Isère le 15 février 2014 - Eric Séveyrat - Actualités - article lu 1963 fois

Rapport de la cour des comptes : VFD en difficulté, le conseil général sur la sellette
Lors du point presse de la Chambre régionale des comptes Rhône-Alpes/Auvergne : de gauche à droite : Gérard Chauvet, président de la première section (Ain-Haute-Savoie) ; Catherine de Kersauson, présidente de la CRC Rhône-Alpes/Auvergne ; Paule Guillot, présidente de la troisième section (Drôme, Ardèche-Isère) - (D.R.)

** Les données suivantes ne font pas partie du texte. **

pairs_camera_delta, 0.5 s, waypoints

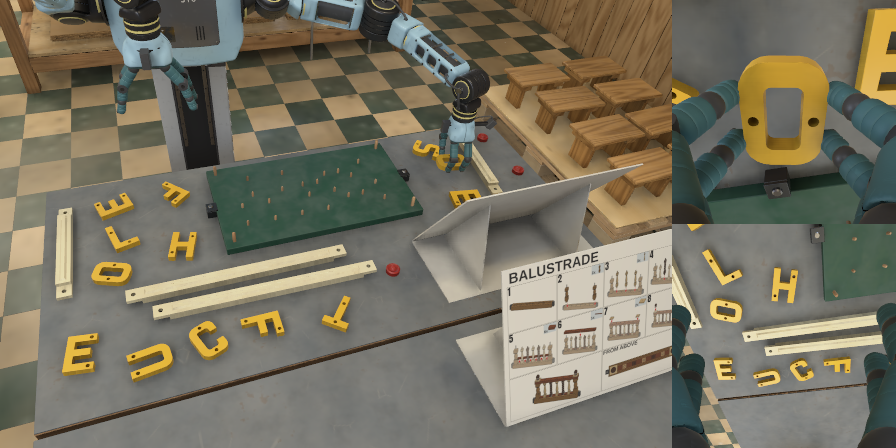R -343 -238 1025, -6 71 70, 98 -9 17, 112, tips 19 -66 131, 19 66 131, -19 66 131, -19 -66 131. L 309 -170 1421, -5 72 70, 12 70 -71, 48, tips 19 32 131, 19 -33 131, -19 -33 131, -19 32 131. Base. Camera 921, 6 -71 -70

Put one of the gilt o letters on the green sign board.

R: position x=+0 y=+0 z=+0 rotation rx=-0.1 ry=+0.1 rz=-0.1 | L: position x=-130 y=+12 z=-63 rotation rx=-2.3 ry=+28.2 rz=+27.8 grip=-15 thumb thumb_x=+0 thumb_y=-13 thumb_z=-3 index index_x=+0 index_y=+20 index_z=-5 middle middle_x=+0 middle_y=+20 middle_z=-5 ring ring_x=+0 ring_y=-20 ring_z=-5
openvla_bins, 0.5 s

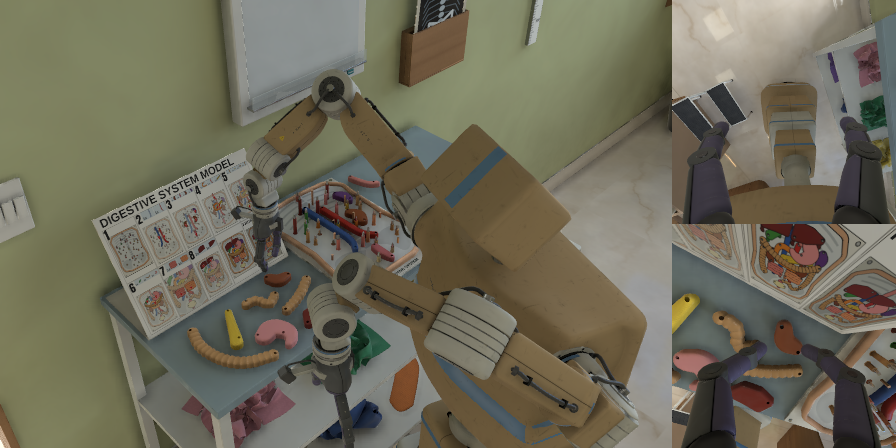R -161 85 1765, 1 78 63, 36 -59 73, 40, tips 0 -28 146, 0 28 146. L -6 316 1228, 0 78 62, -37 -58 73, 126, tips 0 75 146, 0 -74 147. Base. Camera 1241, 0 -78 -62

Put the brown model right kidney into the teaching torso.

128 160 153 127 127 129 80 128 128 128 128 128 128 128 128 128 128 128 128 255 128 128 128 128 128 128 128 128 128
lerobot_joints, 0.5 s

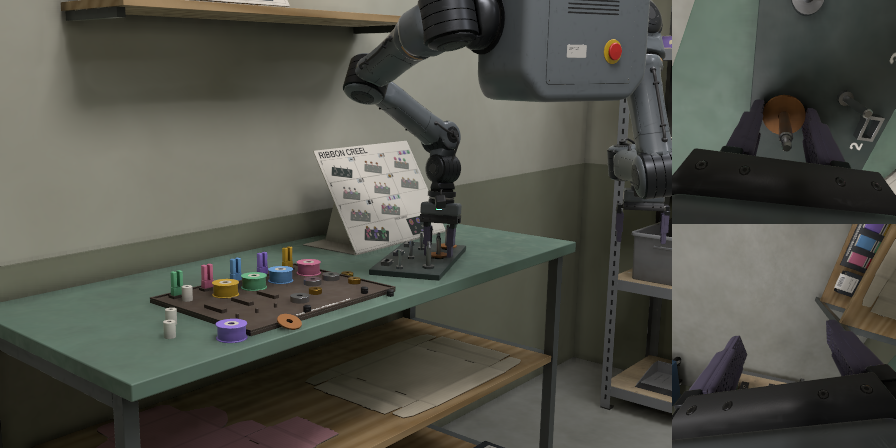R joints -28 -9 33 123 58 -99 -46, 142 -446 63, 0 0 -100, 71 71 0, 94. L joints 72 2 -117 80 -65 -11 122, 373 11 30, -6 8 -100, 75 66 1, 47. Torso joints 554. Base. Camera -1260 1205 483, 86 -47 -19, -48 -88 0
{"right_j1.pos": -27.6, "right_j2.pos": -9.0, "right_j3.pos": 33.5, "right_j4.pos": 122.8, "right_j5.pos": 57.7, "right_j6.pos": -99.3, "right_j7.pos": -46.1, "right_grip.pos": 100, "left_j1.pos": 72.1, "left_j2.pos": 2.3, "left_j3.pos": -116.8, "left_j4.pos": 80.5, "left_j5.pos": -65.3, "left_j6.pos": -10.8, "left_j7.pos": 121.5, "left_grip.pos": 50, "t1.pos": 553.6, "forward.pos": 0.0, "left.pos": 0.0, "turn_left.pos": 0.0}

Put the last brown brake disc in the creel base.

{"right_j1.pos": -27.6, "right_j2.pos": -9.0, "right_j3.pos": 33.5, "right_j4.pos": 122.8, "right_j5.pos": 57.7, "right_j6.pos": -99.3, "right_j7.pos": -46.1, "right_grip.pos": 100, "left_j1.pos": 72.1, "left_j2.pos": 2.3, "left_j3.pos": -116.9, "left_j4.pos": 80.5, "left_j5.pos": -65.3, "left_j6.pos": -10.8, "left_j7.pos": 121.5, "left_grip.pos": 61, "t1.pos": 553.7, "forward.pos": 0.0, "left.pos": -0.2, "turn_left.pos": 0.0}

Le titre du rapport est sans équivoque : « Une adaptation manquée à l’ouverture du marché à la concurrence. » A partir de 2006, la société d’économie mixte SEM-VFD a été créée sur les bases de la régie historique mais, en 2011, ouverture de la concurrence oblige, et avec l’arrivée sur le marché d’une filiale de la Poste suisse, Car Postal, les VFD ont perdu des lignes, notamment « Quatre lignes express dans l’agglomération grenobloise, note le rapport de la Chambre, considérée a posteriori comme les seules rentables par la direction. » Pour la  présidente de la chambre des comptes de Rhône-Alpes/Auvergne, Catherine De Kersauson : « Les VFD n’ont pas pris les mesures nécessaires, notamment sur la masse salariale… ».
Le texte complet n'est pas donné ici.